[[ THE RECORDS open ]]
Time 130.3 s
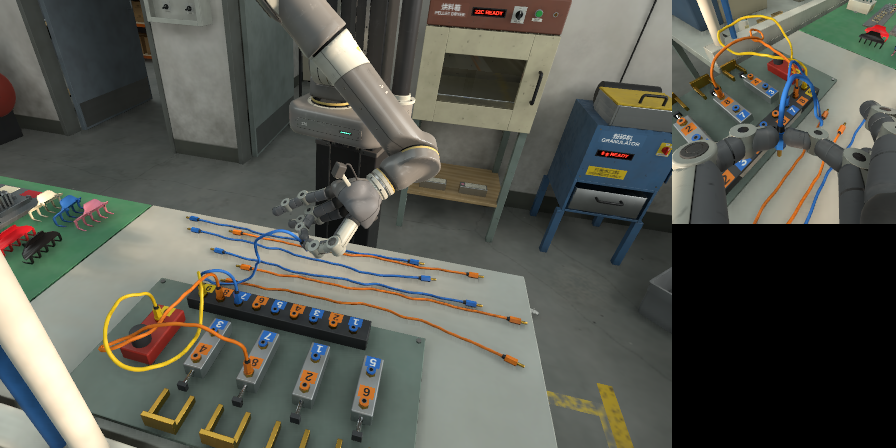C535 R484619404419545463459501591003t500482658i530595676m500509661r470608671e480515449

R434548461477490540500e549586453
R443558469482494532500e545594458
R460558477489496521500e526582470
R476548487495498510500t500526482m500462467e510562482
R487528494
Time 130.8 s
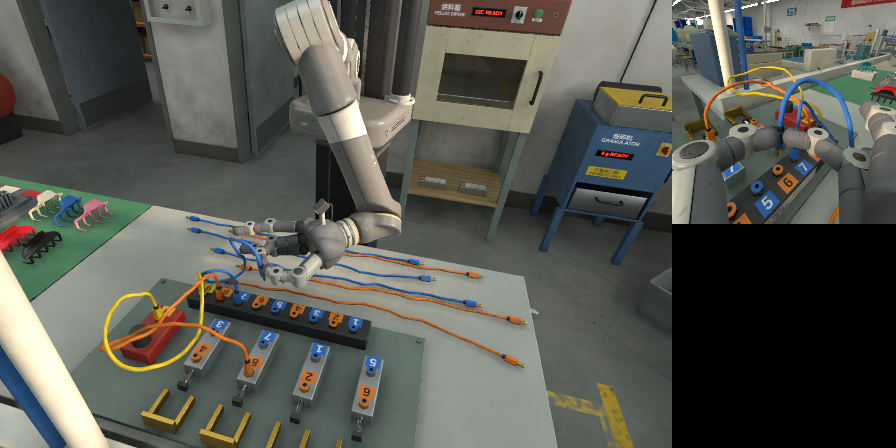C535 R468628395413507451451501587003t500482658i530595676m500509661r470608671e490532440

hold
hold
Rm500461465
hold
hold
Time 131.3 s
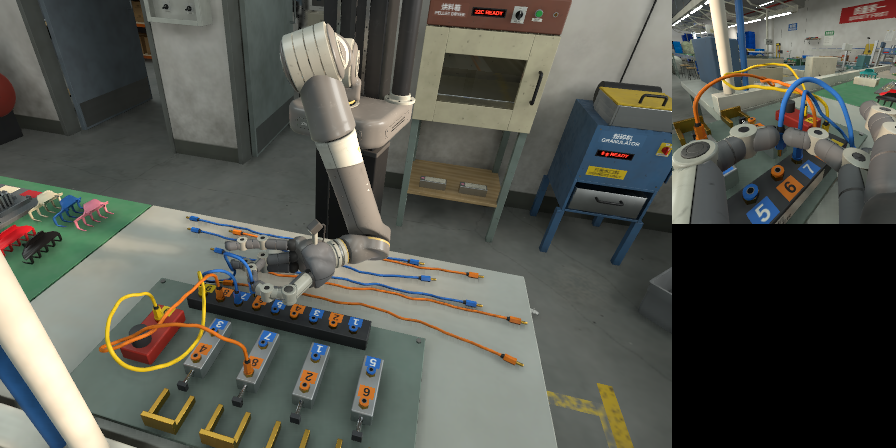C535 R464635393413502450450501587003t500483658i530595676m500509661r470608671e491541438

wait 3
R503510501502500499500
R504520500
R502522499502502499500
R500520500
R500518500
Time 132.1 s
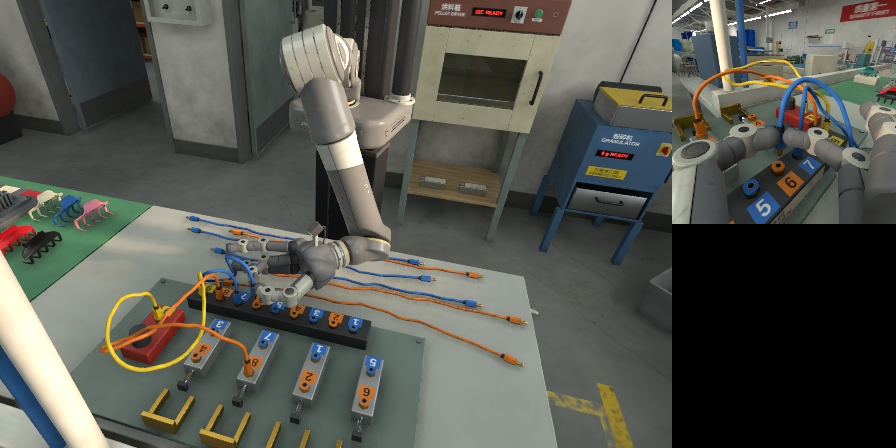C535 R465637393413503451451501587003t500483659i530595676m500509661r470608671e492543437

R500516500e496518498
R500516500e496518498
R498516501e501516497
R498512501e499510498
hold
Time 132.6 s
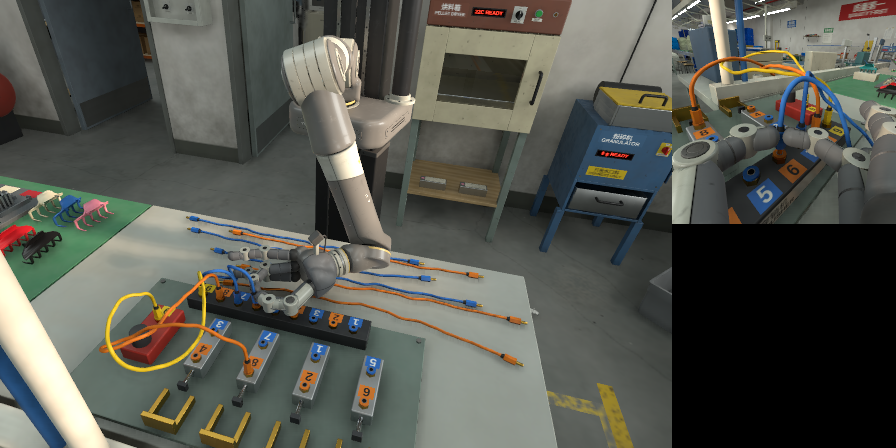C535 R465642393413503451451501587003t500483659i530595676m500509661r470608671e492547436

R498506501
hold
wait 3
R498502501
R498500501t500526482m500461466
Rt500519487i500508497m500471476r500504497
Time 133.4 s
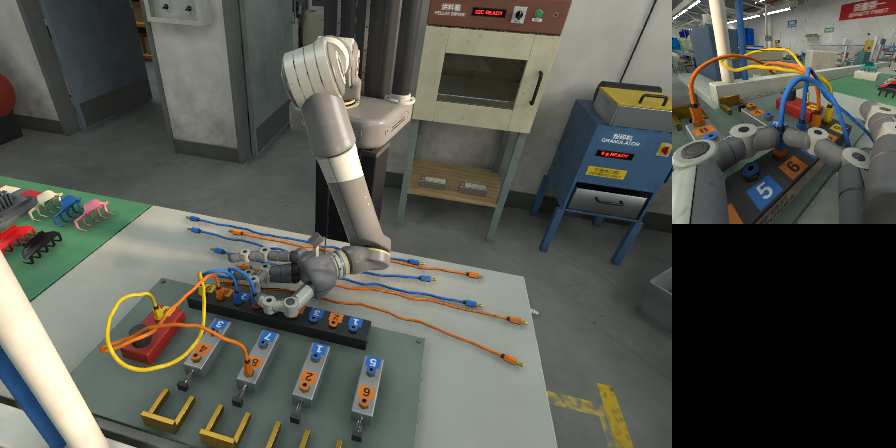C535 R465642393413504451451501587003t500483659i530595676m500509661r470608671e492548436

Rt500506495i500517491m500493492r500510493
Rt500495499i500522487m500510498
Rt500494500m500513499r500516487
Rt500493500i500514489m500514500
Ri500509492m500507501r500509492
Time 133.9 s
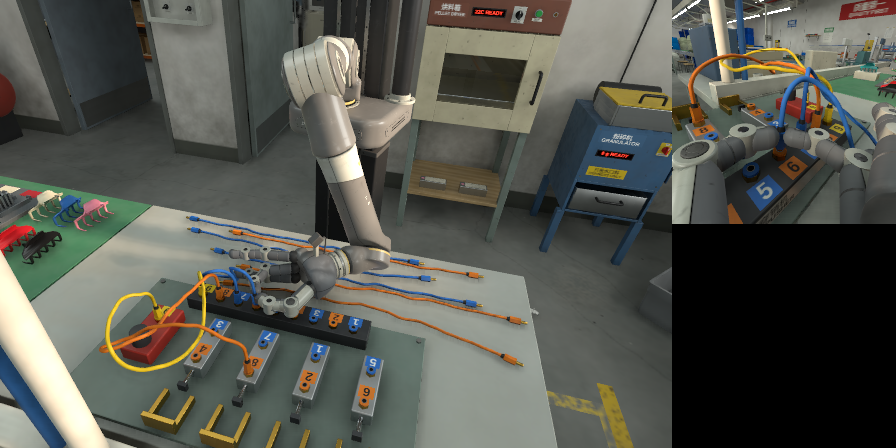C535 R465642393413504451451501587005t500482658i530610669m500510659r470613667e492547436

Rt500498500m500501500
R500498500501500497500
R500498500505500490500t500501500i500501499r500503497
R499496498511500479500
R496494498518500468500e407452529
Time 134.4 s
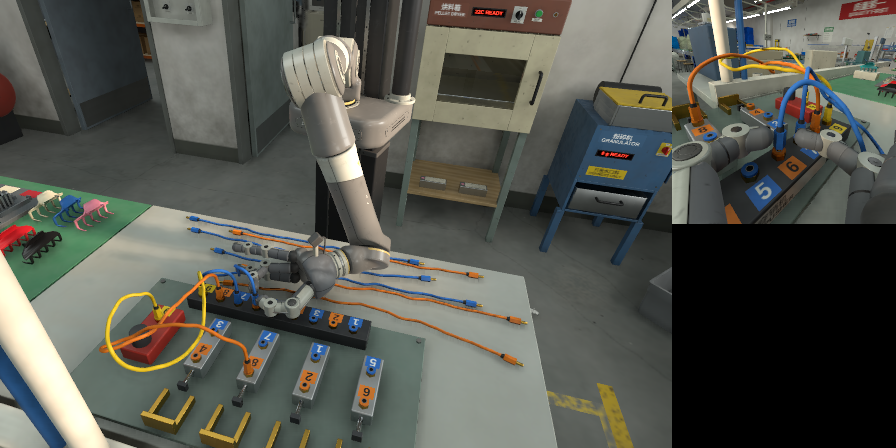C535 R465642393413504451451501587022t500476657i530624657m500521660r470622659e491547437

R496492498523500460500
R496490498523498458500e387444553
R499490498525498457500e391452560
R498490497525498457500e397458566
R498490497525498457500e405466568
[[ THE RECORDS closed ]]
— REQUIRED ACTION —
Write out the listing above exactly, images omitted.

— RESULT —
Time 130.3 s
C535 R484619404419545463459501591003t500482658i530595676m500509661r470608671e480515449

R434548461477490540500e549586453
R443558469482494532500e545594458
R460558477489496521500e526582470
R476548487495498510500t500526482m500462467e510562482
R487528494
Time 130.8 s
C535 R468628395413507451451501587003t500482658i530595676m500509661r470608671e490532440

hold
hold
Rm500461465
hold
hold
Time 131.3 s
C535 R464635393413502450450501587003t500483658i530595676m500509661r470608671e491541438

wait 3
R503510501502500499500
R504520500
R502522499502502499500
R500520500
R500518500
Time 132.1 s
C535 R465637393413503451451501587003t500483659i530595676m500509661r470608671e492543437

R500516500e496518498
R500516500e496518498
R498516501e501516497
R498512501e499510498
hold
Time 132.6 s
C535 R465642393413503451451501587003t500483659i530595676m500509661r470608671e492547436

R498506501
hold
wait 3
R498502501
R498500501t500526482m500461466
Rt500519487i500508497m500471476r500504497
Time 133.4 s
C535 R465642393413504451451501587003t500483659i530595676m500509661r470608671e492548436

Rt500506495i500517491m500493492r500510493
Rt500495499i500522487m500510498
Rt500494500m500513499r500516487
Rt500493500i500514489m500514500
Ri500509492m500507501r500509492
Time 133.9 s
C535 R465642393413504451451501587005t500482658i530610669m500510659r470613667e492547436

Rt500498500m500501500
R500498500501500497500
R500498500505500490500t500501500i500501499r500503497
R499496498511500479500
R496494498518500468500e407452529
Time 134.4 s
C535 R465642393413504451451501587022t500476657i530624657m500521660r470622659e491547437

R496492498523500460500
R496490498523498458500e387444553
R499490498525498457500e391452560
R498490497525498457500e397458566
R498490497525498457500e405466568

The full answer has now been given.